Consideration for Restrictive Covenants

In Re-use Collections Limited v Sendall & May Glass Recycling Limited 2014 EWHC 3852, the High Court considered the enforceability of restrictive covenants introduced during the course of employment and in respect of which no specific consideration had been given.

Mr Sendall had been employed by a family run business without a written contract of employment for 33 years.  Following a takeover of the business by Re-use Collections Ltd ("Re-use") in 2013, he signed an employment contract containing various post-termination restrictive covenants.  Shortly afterwards, he resigned to join a competitor and Re-use sought to rely on the restrictive covenants.  The High Court held that the covenants were unenforceable because no new consideration had been given to Mr Sendall when he entered into them.  The Court clarified that to be valid, restrictive covenants introduced during the course of employment must be supported by consideration of ‘some real monetary or other benefit'.  Re-use argued that this had been given in the form of a pay rise and other benefits contained in the new contract.
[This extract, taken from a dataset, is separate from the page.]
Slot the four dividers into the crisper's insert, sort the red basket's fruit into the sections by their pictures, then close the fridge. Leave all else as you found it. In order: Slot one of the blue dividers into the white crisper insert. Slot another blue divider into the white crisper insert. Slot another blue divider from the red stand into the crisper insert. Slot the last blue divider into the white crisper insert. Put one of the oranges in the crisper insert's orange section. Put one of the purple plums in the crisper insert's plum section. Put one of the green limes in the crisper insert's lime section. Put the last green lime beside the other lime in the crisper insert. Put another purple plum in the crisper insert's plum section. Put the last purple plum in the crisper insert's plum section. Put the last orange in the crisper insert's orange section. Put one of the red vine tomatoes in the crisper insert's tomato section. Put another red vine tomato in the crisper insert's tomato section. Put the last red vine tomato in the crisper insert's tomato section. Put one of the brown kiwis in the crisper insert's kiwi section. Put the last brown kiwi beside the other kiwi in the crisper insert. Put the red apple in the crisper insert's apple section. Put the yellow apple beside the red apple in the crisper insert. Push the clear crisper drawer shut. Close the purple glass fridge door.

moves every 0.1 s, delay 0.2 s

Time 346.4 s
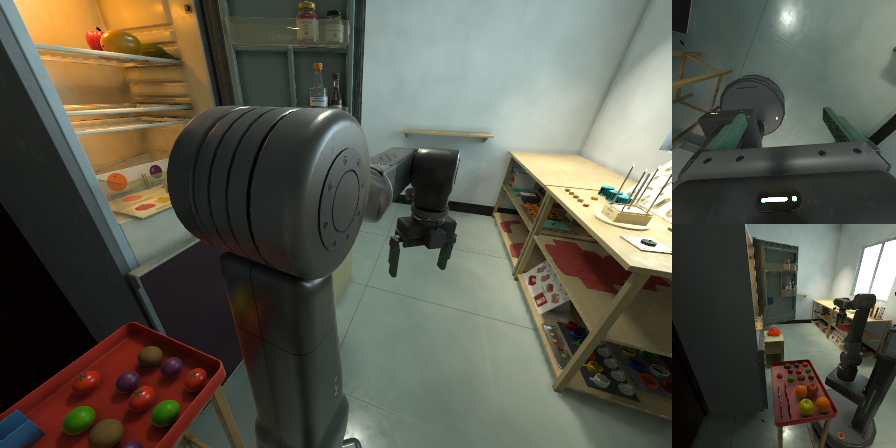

However, the Court found that these did not amount to valid consideration because: (i) there was no express link between the pay rise and the acceptance of the restrictive covenants as one was not conditional on the other; and (ii) Mr Sendall already enjoyed the other benefits which were incorporated into the contract.  Finally, the Court confirmed that continuation of employment could not, of itself, amount to consideration where there was no indication that it was conditional on the acceptance of the restrictive covenants.

This is a reminder that employers must proceed very carefully when seeking to impose new covenants during the course of employment.